Eoin Treacy's view Thank you for this interesting letter which rhymes with our view of the upside potential among the globally oriented consumer related companies which we have dubbed Autonomies. I don't have plans to visit Chicago on this year's trip to the USA but plan to return in 2014 and Chicago will definitely be on my schedule then.

Yesterday's Fed announcement did not include a commitment to additional purchases as far as I know. However, the Fed has an interest in keeping yields low and may well be preparing the ground for QE3. The perception that the US Treasury market is infallible has gained credence following a more than 30-year bull market. This perception belies the risk of paying historic highs for ever lower yields. One would need to believe that the USA is heading the way of Japan to justify such purchases beyond the motive of short-term momentum.

At Fullermoney, we do not believe that Japan offers the best roadmap for the USA's sovereign debt markets, not least because the Fed has a clear inflationary bias and has demonstrated a much more proactive attitude to reinvigorating the velocity of money. Nevertheless, while we might have a high degree of confidence about the long-term risks evident in this market, there is no evidence, yet, that the denouement is upon us.

Major bull markets don't tend to end because demand evaporates, although that does happen later. They generally climax when supply overwhelms demand. Governments are increasing their debt burden in the face of low growth. The Treasury market has been supported because governments have been buying their own paper and investors have traded on this momentum. The volatility in other asset classes has fostered the view that Treasuries are a safe haven.

The current trajectory of US government debt, both funded and unfunded, means there is a requirement for considerable additional debt well into the future.
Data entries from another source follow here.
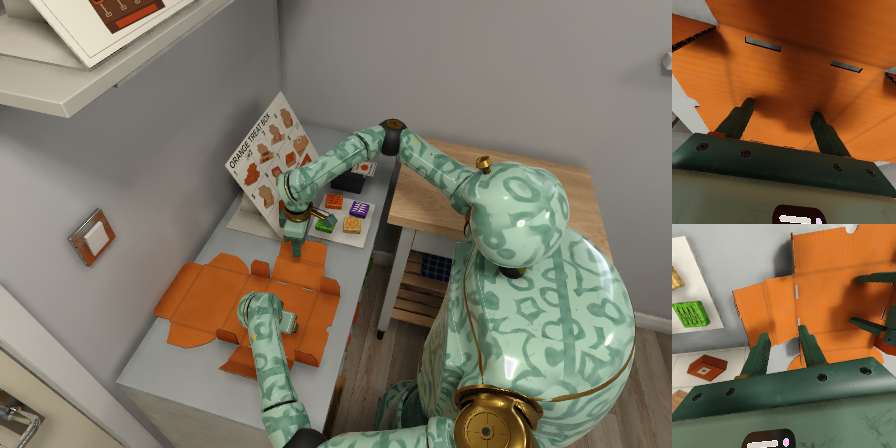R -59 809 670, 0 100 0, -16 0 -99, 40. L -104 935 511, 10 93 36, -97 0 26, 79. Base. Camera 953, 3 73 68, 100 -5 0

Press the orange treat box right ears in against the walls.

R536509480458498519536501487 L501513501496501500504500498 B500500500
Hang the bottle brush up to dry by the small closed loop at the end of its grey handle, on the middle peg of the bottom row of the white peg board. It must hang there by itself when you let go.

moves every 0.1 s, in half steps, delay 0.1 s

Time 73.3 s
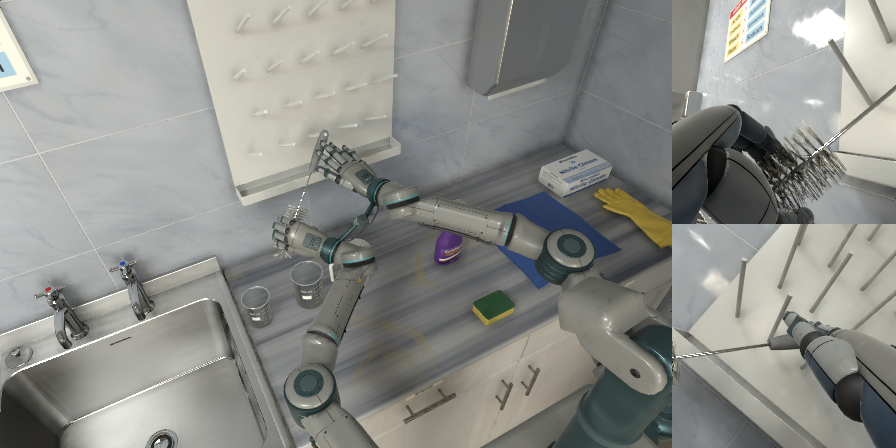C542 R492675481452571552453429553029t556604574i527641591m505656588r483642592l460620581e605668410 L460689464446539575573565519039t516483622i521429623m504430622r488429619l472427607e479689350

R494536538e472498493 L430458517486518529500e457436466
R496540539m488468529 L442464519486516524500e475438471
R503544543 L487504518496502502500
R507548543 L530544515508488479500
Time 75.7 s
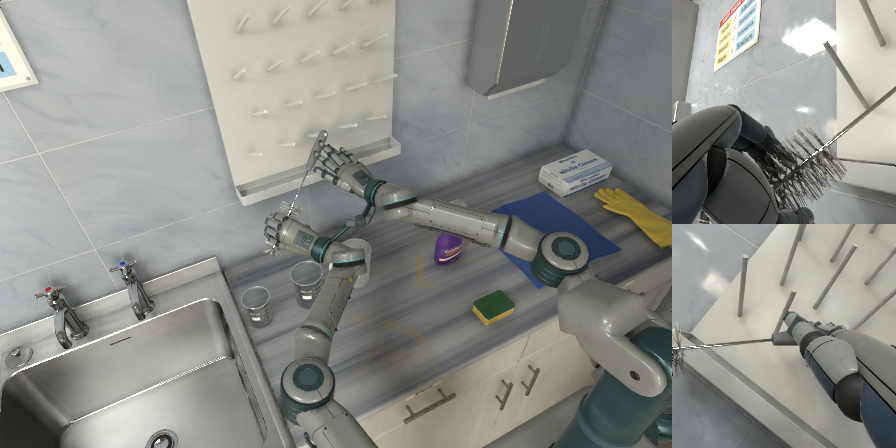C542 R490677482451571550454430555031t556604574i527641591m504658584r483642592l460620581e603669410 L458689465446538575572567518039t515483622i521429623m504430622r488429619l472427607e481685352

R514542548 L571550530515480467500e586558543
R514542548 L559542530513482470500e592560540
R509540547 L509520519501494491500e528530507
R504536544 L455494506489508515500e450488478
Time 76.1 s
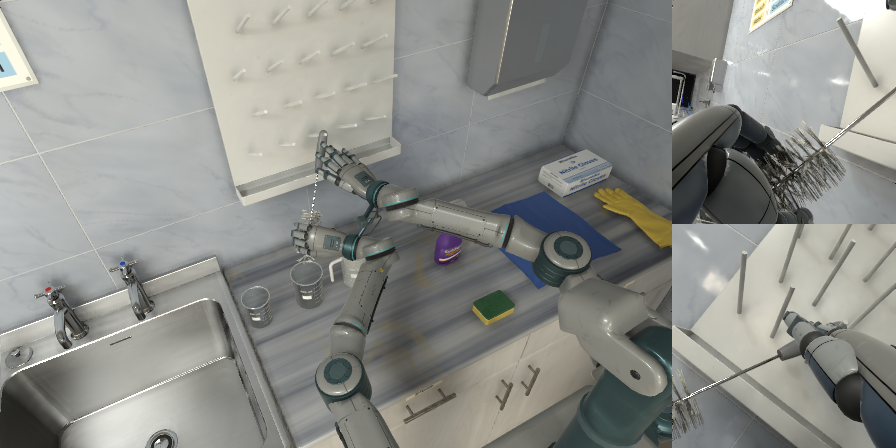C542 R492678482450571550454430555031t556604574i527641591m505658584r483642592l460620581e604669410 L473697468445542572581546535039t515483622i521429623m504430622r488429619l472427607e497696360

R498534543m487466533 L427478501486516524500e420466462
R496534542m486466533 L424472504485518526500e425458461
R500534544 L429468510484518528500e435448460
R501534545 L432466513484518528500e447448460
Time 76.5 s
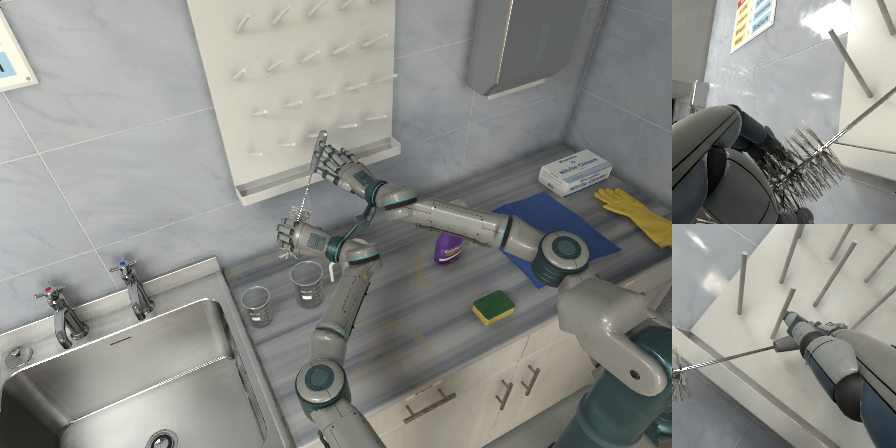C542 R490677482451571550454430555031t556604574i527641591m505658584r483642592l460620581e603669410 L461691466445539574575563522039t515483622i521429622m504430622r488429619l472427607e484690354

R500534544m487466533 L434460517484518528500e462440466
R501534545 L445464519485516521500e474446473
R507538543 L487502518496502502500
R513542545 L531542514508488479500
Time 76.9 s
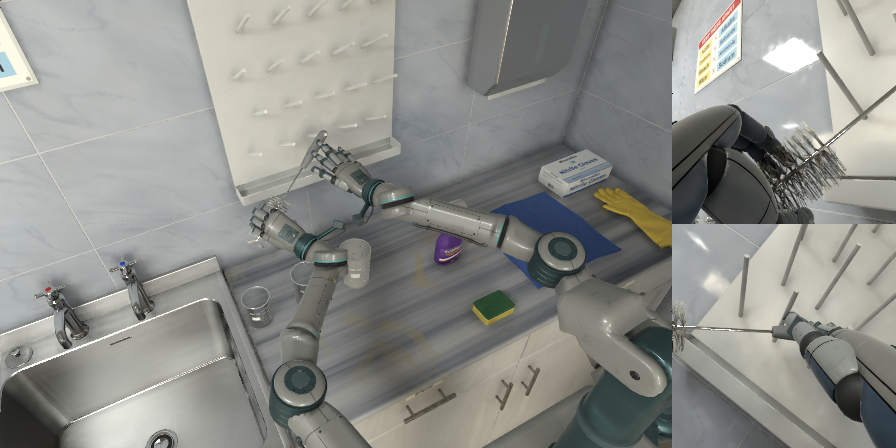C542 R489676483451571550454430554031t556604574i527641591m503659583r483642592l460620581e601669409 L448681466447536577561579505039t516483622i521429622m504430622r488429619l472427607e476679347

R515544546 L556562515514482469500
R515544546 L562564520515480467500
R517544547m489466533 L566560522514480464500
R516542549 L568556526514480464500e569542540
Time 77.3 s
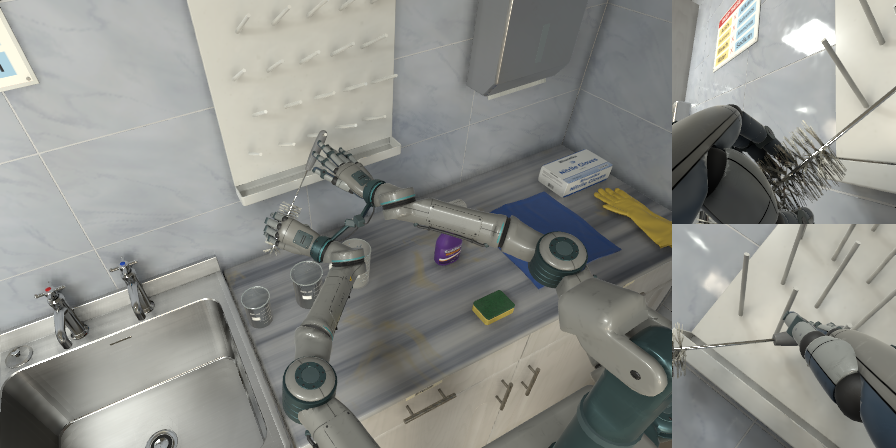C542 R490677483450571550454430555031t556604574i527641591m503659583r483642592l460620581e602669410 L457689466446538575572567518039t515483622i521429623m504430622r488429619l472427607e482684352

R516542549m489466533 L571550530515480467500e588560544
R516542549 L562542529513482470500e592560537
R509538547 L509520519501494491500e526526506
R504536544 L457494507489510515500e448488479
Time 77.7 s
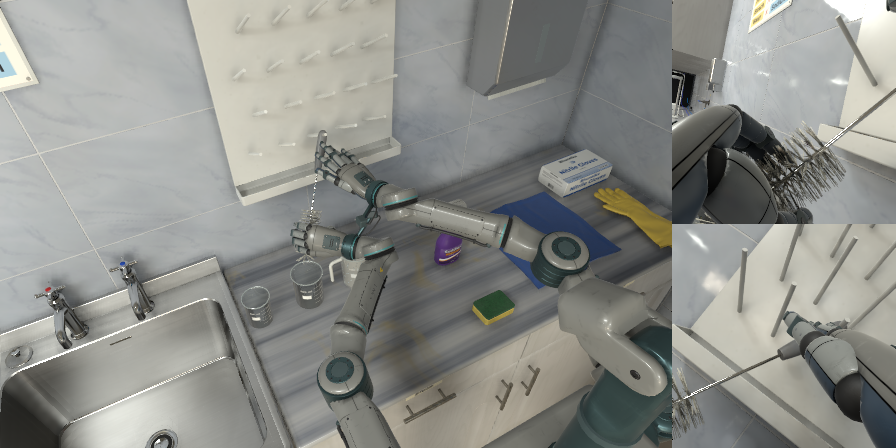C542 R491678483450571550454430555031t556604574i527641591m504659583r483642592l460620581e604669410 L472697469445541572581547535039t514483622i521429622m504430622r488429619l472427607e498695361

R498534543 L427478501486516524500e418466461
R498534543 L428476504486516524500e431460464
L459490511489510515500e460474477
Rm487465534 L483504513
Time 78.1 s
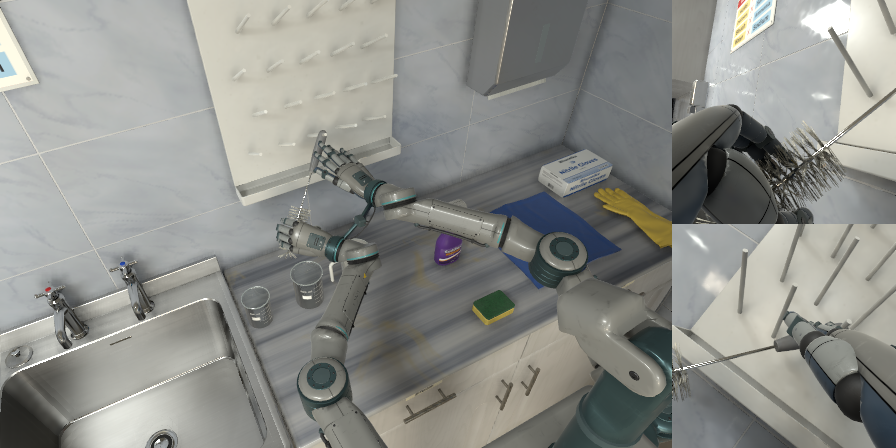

Unless action taken to correct this problem, one has to ask how long investors are likely to accept the deteriorating condition of the country's balance sheet. The USA's problems are not insurmountable but they won't fix themselves.

Both the Nasdaq and housing markets offer examples of major crashes. This log scale chart depicts just how much Treasury yields accelerated lower in the last few years. If history is any guide a 30-year bull market will not end with a whimper and the subsequent bear will not end quickly.